Of course, it still doesn’t address the question of how the first universe happened, which seems to “mirror” the problem in biology of how the first living thing appeared.

The relevant articles are “Is it possible to create a universe in the laboratory by quantum tunneling?” by Alan Guth and co which appeared in Nuclear Physics, B 339, p 417 in 1990 (I can only find the abstract online) and one by Edward Harrison which appeared in the Quarterly Journal of the Royal Astronomical Society, Volume 36, pages 193-203 (which I can’t even find the title of). There is however a Popular Science article on the whole idea written by Marcus Chown here.

Monday, September 05, 2005

Geostationary satellites

I just completed one of the questions in the physics assignment I’m working on and was convinced I must have the wrong answer. The question involved finding the height at which a geostationary satellite orbits – ie one which orbits the earth in 24 hours thus effectively remaining stationary above a point on earth.

Now I’ve see heaps of diagrams of satellites in orbit where the earth covers most of the diagram and the satellite orbits are circles seemingly just above the earth’s surface, so I was expecting an answer which was small in comparison to earth’s radius. What I got was an answer that is some five and a half times the earth’s radius – so I drew a rough scale diagram and it looked nothing like what I expected.

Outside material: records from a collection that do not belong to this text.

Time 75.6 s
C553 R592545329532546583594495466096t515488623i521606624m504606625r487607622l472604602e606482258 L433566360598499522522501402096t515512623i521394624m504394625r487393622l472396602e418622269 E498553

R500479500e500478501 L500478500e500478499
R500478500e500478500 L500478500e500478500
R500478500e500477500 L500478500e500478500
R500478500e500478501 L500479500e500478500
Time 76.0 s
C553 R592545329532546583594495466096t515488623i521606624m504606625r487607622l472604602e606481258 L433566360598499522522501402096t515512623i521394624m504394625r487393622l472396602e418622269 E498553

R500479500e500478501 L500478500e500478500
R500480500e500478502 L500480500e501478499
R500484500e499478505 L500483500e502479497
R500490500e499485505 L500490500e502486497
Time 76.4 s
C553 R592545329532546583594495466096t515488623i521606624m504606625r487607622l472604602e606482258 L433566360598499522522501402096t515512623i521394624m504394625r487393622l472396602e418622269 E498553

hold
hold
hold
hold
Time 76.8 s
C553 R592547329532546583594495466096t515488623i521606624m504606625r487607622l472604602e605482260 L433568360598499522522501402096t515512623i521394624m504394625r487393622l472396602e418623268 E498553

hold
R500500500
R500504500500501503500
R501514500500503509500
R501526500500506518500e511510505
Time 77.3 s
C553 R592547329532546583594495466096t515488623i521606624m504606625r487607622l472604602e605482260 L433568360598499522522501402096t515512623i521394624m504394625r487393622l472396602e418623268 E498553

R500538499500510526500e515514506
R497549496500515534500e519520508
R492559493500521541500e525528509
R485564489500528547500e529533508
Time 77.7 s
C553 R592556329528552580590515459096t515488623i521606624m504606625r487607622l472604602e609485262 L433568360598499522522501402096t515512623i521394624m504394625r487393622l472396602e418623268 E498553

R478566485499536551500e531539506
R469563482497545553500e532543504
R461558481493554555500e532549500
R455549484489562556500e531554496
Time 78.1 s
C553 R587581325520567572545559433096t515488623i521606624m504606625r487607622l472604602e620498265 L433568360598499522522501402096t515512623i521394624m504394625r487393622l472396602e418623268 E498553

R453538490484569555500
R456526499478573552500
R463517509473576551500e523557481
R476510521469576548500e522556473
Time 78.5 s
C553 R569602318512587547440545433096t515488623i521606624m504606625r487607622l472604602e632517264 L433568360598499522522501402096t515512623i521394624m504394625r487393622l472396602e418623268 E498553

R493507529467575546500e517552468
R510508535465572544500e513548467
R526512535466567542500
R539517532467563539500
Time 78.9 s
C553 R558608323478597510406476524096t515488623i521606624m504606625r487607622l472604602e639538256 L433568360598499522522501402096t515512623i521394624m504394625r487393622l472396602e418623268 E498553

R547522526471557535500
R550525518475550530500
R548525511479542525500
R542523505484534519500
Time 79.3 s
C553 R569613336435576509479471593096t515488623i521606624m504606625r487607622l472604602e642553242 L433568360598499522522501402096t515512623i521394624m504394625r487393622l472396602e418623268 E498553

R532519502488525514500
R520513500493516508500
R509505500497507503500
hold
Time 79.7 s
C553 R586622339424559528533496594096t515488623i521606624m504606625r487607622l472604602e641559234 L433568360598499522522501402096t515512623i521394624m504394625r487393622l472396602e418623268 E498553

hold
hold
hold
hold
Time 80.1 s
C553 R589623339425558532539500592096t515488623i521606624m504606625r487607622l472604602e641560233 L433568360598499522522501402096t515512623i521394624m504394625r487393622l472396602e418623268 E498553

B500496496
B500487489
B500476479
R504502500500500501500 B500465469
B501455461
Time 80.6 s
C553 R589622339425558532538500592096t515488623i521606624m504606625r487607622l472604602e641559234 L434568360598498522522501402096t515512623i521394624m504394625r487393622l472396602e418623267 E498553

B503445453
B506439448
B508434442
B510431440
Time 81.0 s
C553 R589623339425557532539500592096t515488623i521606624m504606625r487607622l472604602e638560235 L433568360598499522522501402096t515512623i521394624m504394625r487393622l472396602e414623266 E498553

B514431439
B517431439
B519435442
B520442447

After some research on the Internet I discovered that those diagrams I was used to seeing were of satellites in Low Earth Orbit (just above most of the earth’s atmosphere at between 300 to 1000 kms) and that a geostationary satellite really does orbit at nearly 40,000 kilometres above the earth’s surface.

Somehow it annoys me to realise I have reached my early forties without knowing this – almost as much as it did when I learnt a year or so ago that the earth’s magnetic field is produced by the rotation of its molten core, but that’s another story.

Sunday, July 24, 2005

Google Earth

Having read about it a couple of times, I finally decided to download Google Earth today - you need a broadband connection, Windows XP and a computer that's not too old (my two and a half year old laptop managed just fine). Unfortunately I live too far outside the main metropolitan area to get much detail of my place at this stage, but I spent a couple of interesting hours sight-seeing - try Table Mountain in Cape Town, South Africa. I'm sure there's a lot more to the program than I've found just through trial and error and it will be interesting to explore it further next time I feel like "travelling".

Tuesday, July 19, 2005

New physics blog

Sean Carroll of Preposterous Universe fame has started a new group blog at Cosmic Variance with 4 other physicists - 2 of whom I am pleased to say are women - another one to add to my regular reading list, I think.

And while I’m mentioning regular reading, it has been remiss of me not to mention Quantum Hobby, a blog by an amateur scientist looking to teach himself graduate level quantum mechanics – an ambitious and admirable goal that I wish him all the best with.